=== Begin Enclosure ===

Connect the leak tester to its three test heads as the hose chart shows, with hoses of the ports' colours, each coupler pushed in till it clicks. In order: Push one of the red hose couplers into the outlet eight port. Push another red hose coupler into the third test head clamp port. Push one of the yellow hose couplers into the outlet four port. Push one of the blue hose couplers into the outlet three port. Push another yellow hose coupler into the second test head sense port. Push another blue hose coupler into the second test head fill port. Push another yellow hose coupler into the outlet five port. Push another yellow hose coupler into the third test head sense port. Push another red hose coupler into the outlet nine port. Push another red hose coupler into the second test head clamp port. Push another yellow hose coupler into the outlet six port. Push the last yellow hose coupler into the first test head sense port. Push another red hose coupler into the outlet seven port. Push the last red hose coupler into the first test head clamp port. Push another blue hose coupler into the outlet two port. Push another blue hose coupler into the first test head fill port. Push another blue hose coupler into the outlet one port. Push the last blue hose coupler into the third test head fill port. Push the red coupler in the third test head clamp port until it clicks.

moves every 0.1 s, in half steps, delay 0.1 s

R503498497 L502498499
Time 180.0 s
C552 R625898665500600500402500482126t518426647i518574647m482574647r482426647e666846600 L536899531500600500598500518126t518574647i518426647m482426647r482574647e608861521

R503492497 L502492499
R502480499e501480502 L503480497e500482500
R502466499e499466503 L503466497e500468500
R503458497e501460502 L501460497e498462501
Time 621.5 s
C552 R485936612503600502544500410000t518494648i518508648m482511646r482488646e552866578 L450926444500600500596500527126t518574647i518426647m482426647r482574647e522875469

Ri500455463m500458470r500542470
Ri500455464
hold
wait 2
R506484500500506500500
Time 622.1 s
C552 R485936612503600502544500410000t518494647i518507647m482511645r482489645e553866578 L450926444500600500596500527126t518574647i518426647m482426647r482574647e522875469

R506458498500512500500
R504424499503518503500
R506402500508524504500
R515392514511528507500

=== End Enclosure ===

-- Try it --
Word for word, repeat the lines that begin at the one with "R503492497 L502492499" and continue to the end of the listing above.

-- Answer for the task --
R503492497 L502492499
R502480499e501480502 L503480497e500482500
R502466499e499466503 L503466497e500468500
R503458497e501460502 L501460497e498462501
Time 621.5 s
C552 R485936612503600502544500410000t518494648i518508648m482511646r482488646e552866578 L450926444500600500596500527126t518574647i518426647m482426647r482574647e522875469

Ri500455463m500458470r500542470
Ri500455464
hold
wait 2
R506484500500506500500
Time 622.1 s
C552 R485936612503600502544500410000t518494647i518507647m482511645r482489645e553866578 L450926444500600500596500527126t518574647i518426647m482426647r482574647e522875469

R506458498500512500500
R504424499503518503500
R506402500508524504500
R515392514511528507500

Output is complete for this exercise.